Normal bone mineralisation depends on adequate calcium and phosphate and this is maintained by vitamin D. Vitamin D is supplied either in the diet or produced from a precursor in the skin following exposure to ultraviolet light. 90% of our daily vitamin D requirement is usually obtained by the action of sunlight on the skin and 10% is obtained from the diet.

• Good food sources of vitamin D include oily fish, liver, egg yolks, fortified margarine and fortified breakfast cereals.
• Production of metabolically active vitamin D requires hydroxylation, which occurs first in the liver and then in the kidneys to produce 1,25-dihydroxyvitamin D₃.

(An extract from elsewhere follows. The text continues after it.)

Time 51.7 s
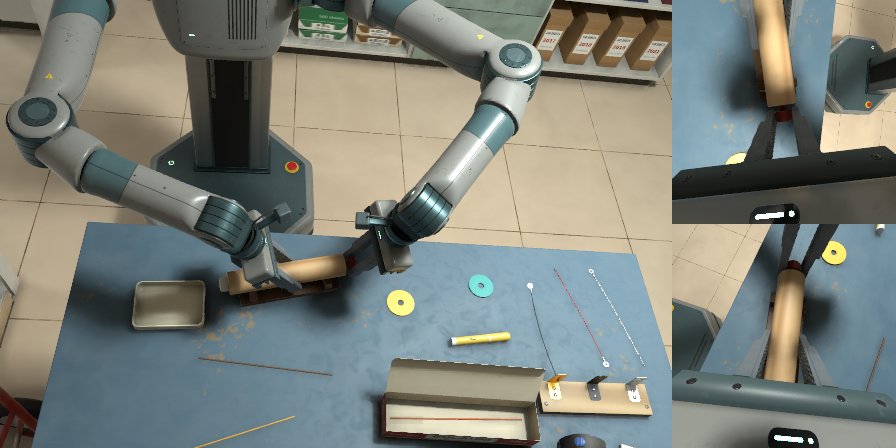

A 25 hydroxy-vitamin D concentration below around 25 nmol/L (10μg/L) is probably consistent with vitamin D deficiency, which may be associated with osteomalacia. Concentrations of 30-50 nmol/L (12-20μg/L) are generally considered a sign of vitamin D insufficiency, in which there may be biochemical disturbances with or without non-specific musculoskeletal symptoms.²

• It has been estimated that 1 billion people worldwide have vitamin D deficiency.³
• One study found the prevalence of rickets in non-Caucasian children to be 1.6%.⁴
• In the UK, the prevalence of vitamin D insufficiency in all adults is about 14.5% and possibly more than 30% in those over 65 years old.²

Risk factors

• Dark skin, especially South Asian, African Caribbean and Middle Eastern; prevalence of vitamin D insufficiency is as high as 94% in otherwise healthy South Asian adults²⁵
• Children and those aged over 65 years
• Pregnancy
• Routine covering of face and body, e.g. wearing a veil
• Infant who has prolonged breastfeeding without vitamin D supplementation, especially if the mother is vitamin D deficient (increased risk of severe vitamin D deficiency presenting with neonatal fitting)
• Housebound or institutionalised
• Poverty
• Vegetarianism
• Alcoholism
• Living in countries at high latitude
• Family history of vitamin D deficiency
• Chronic disease, e.g. malabsorption, renal or liver disease

Vitamin D deficiency is most often caused by nutritional deficiency but can be secondary to a wide range of other underlying causes, such as disorders of the gut, pancreas, liver and kidney.⁶

• Gastrointestinal causes of reduced absorption of vitamin D, e.g. surgery (stomach and bowel resections), chronic pancreatic disease, biliary disease (e.g. primary biliary cirrhosis, biliary fistulae, biliary atresia), Crohn's disease, coeliac disease, gastrointestinal loops and fistulae
• Liver disease, e.g. cirrhosis
• Renal disease causing defective 1,25-dihydroxyvitamin D synthesis
• Drugs: anticonvulsants (induction of hepatic enzymes results in increased vitamin D metabolism), cholestyramine (inhibits vitamin D absorption); rifampin (interferes with vitamin D metabolism); cadmium (inhibits 1,25-hydroxyvitamin D production)
• Severe dietary calcium deficiency can cause rickets despite adequate vitamin D⁷
• Rare causes:
  • Hypophosphataemia: tumour-induced, Fanconi syndrome, phosphate depletion, metals such as cadmium and lead that may lead to renal phosphate wasting
  • Systemic acidosis, renal tubular acidosis
  • Intoxication with diphosphonate, fluoride, aluminum (caused by excessive antacid ingestion, or in fluids used in dialysis)
  • Autonomous hyperparathyroidism presenting as vitamin D-deficient osteomalacia
  • Mesenchymal tumour - oncogenic osteomalacia
• Genetic causes:
  • Hypophosphataemic rickets: X-linked dominant disorder characterised by growth retardation, inadequate mineralisation of bone, hypophosphataemia, and renal defects in phosphate reabsorption and vitamin D metabolism
  • Vitamin D-dependent rickets type I (failure of conversion of 25-hydroxyvitamin D to 1,25-dihydroxyvitamin D) and II (end organ insensitivity to 1,25-dihydroxyvitamin D)
  • Adult-onset vitamin D-resistant hypophosphataemic osteomalacia (autosomal dominant)
  • Proximal renal tubule dysfunction: hereditary Fanconi syndrome

Maintain high index of clinical suspicion, especially in elderly patients who present with fractures of the proximal femur, those with osteoporosis and people of South Asian descent. People with suboptimal levels often have no symptoms and so awareness and prevention are very important, especially in young children and pregnant women.

Rickets

Classic presentation is a child with bony abnormalities such as leg-bowing and knock-knees. There may be bony deformities of the chest, pelvis and skull, delayed dentition, poor growth, and bone pain.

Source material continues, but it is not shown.